Friday, March 16, 2007

On the radio

I totally kept this under wraps because I am one of the most paranoid people in existence. But I did an interview for National Public Radio's "Marketplace" on Wal-Mart's new scheduling system. The segment aired during the "Marketplace" program on most public radio stations yesterday.

I spoke with the reporter for about 45 minutes, but they only wound up using one quote. I hate the way I sound on radio anyway.

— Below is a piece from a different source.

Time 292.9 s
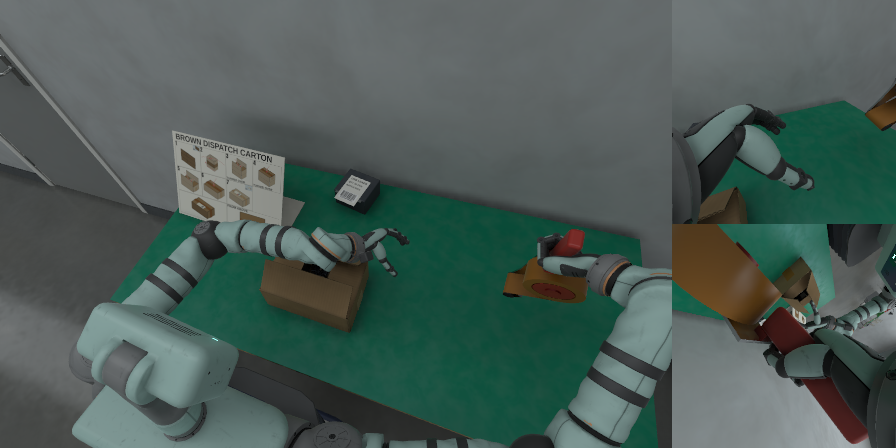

You can listen to the interview here and get an analysis of the Wal-Mart scheduling issue from Web site thewritingonthewal.net at their site.

6 comments:

Anonymous said...

Yay! a voice to go with the blog! Sweeeet! You rock!

FARfetched said...

Cool!!!

ExVee said...

Being that I am thankfully not a cashier or other type of front-end worker, the only thing I really know about this computerized scheduling approach at my store is that most days of the week it's leaving us desperately short of cashiers. Sometimes three times a night they're calling the same group of register-trained salesfloor associates up to work registers. I would fear for the day when they try to apply this "technique" to the rest of us, but without adding a bunch more people into the mix (which they won't), they really can't.

MavenofMoxie said...

Congrats, 'Michael'! Glad things are going so well for you from a publicity stand point. Ridiculous and shameful (on WM's part, not yours) that you have to be so worried about remaining anonymous.(Given what happened to Julie Roehm, totally understandable.)

Amanda said...

ughh. just tonight, i had a lady come up to me asking if i was a manager.. she then proceeded to ramble on about the long lines for about 10 minutes, telling me that she was tired of waiting in lines and that i needed open more registers and get the managers on registers.. i told her that she needed to call 1800walmart, because we're all stressed out over it.. and she then says "IT'S YOUR INTERNAL PROBLEM, YOU NEED TO FIX THIS." ..yeah, because i can fix it.. ..she called our store later, asking for the store manager's home phone number.. awesome. i hate the new scheduling system. anyway, i think it's great that you're getting your voice heard. yay you.

shakes said...

what the....???!
i always thought you were a girl. my whole world is crumbling. like a walmart bbq.